Ist gegen Sie ein Bußgeldbescheid wegen einer Ordnungswidrigkeit wie z.B. einer Geschwindigkeitsüberschreitung, eines Abstands- oder Rotlichtverstoßes oder wegen einer anderen Verkehrsordnungswidrigkeit ergangen und droht Ihnen ggf. sogar ein Fahrverbot oder die Eintragung von Punkten im Fahreignungsregister können Sie sich vertrauensvoll an Rechtsanwalt Rinklin wenden. Insbesondere wenn es darum geht ein drohendes Fahrverbot abzuwenden, steht Ihnen Herr Rinklin als Fachanwalt für Verkehrsrecht als zuverlässiger und kompetenter Ansprechpartner zur Seite.
Dabei vetritt Sie Herr Rechtsanwalt Rinklin sowohl gegenüber der Bußgeldbehörde als auch in einem gerichtlichen Verfahren.

 

Drohendes Fahrverbot – Rechtsanwalt Rinklin in Freiburg

 

In der täglichen Praxis spielt für den Rechtsanwalt der sich mit Bußgeldverfahren wegen einer Verkehrsordnungswidrigkeit wie z.B. die Geschwindigkeitsüberschreitung, ein Abstandsverstoß oder ein Rotlichtverstoß  befasst, das Fahrverbot eine sehr große Rolle.
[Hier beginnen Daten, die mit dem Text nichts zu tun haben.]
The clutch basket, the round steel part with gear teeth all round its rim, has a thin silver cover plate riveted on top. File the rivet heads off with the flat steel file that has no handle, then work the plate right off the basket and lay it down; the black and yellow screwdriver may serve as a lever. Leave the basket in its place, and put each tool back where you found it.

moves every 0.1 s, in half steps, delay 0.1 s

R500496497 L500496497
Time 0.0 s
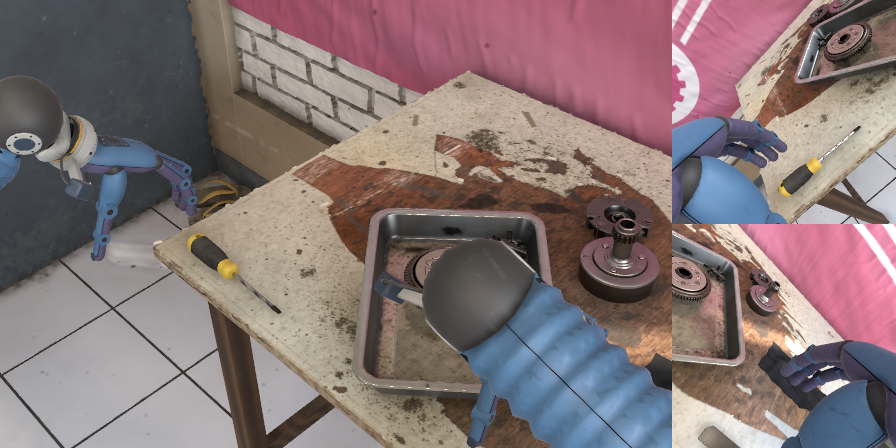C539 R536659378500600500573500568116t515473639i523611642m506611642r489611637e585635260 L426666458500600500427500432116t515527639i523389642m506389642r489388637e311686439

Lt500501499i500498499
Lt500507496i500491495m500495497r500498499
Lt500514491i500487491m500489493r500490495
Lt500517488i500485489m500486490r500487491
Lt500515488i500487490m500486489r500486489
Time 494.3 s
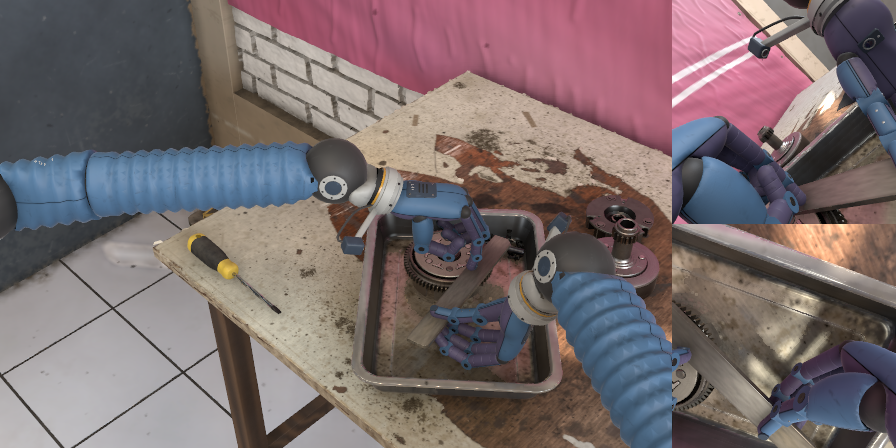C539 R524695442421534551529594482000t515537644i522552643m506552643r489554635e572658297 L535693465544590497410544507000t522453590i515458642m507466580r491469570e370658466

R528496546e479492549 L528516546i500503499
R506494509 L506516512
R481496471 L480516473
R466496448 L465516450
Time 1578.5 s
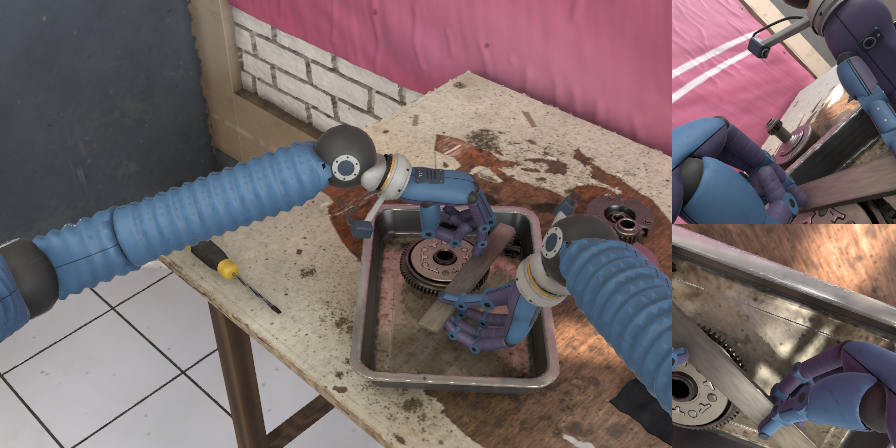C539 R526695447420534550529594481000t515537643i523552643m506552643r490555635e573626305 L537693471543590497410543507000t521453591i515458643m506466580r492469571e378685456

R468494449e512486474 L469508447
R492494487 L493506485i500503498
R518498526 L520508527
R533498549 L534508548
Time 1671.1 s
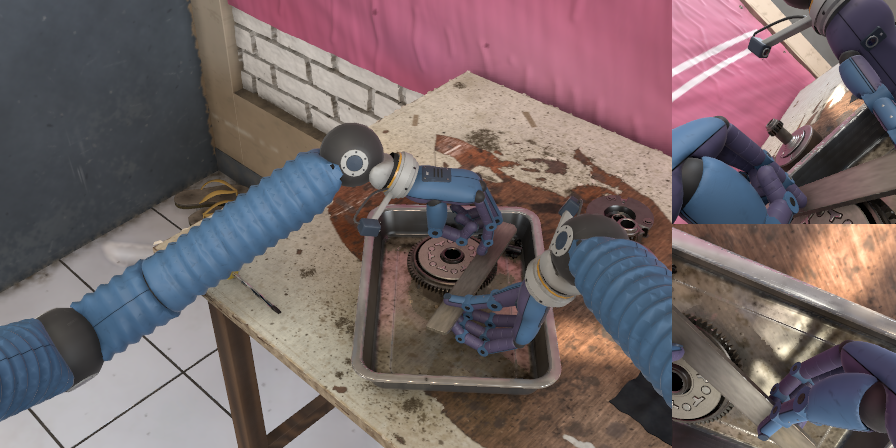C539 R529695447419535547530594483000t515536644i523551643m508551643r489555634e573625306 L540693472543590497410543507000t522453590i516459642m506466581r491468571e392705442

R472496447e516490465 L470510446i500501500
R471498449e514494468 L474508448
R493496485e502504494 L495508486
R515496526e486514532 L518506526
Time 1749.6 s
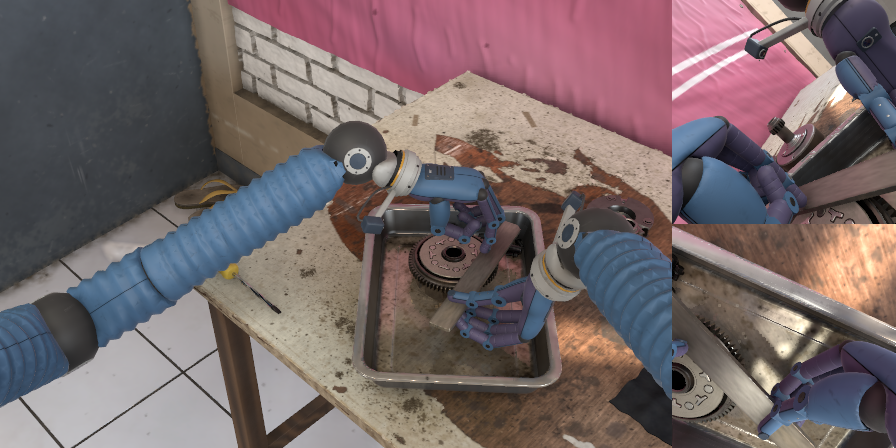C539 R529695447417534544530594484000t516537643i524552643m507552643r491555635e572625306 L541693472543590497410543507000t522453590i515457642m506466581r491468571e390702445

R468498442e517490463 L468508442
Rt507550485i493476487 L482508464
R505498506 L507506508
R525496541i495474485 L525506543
Während die Geldbuße häufig noch in Kauf genommen wird, stellt das Fahrverbot den Mandanten in der Praxis oft vor erhebliche Schwierigkeiten, seien diese wirtschaftlicher oder existenzieller Art -wie z.B. der drohende Verlust des Arbeitsplatzes oder die durch das Fahrverbot drohenden finanziellen Einbußen. Ebenso können aber auch persönliche Umstände für den Mandanten eine Rolle spielen, zu denken ist etwa an einen beschwerlichen Weg zum Arbeitsplatz in Folge umständlicher Inanspruchnahme von öffentlichen Verkehrsmitteln.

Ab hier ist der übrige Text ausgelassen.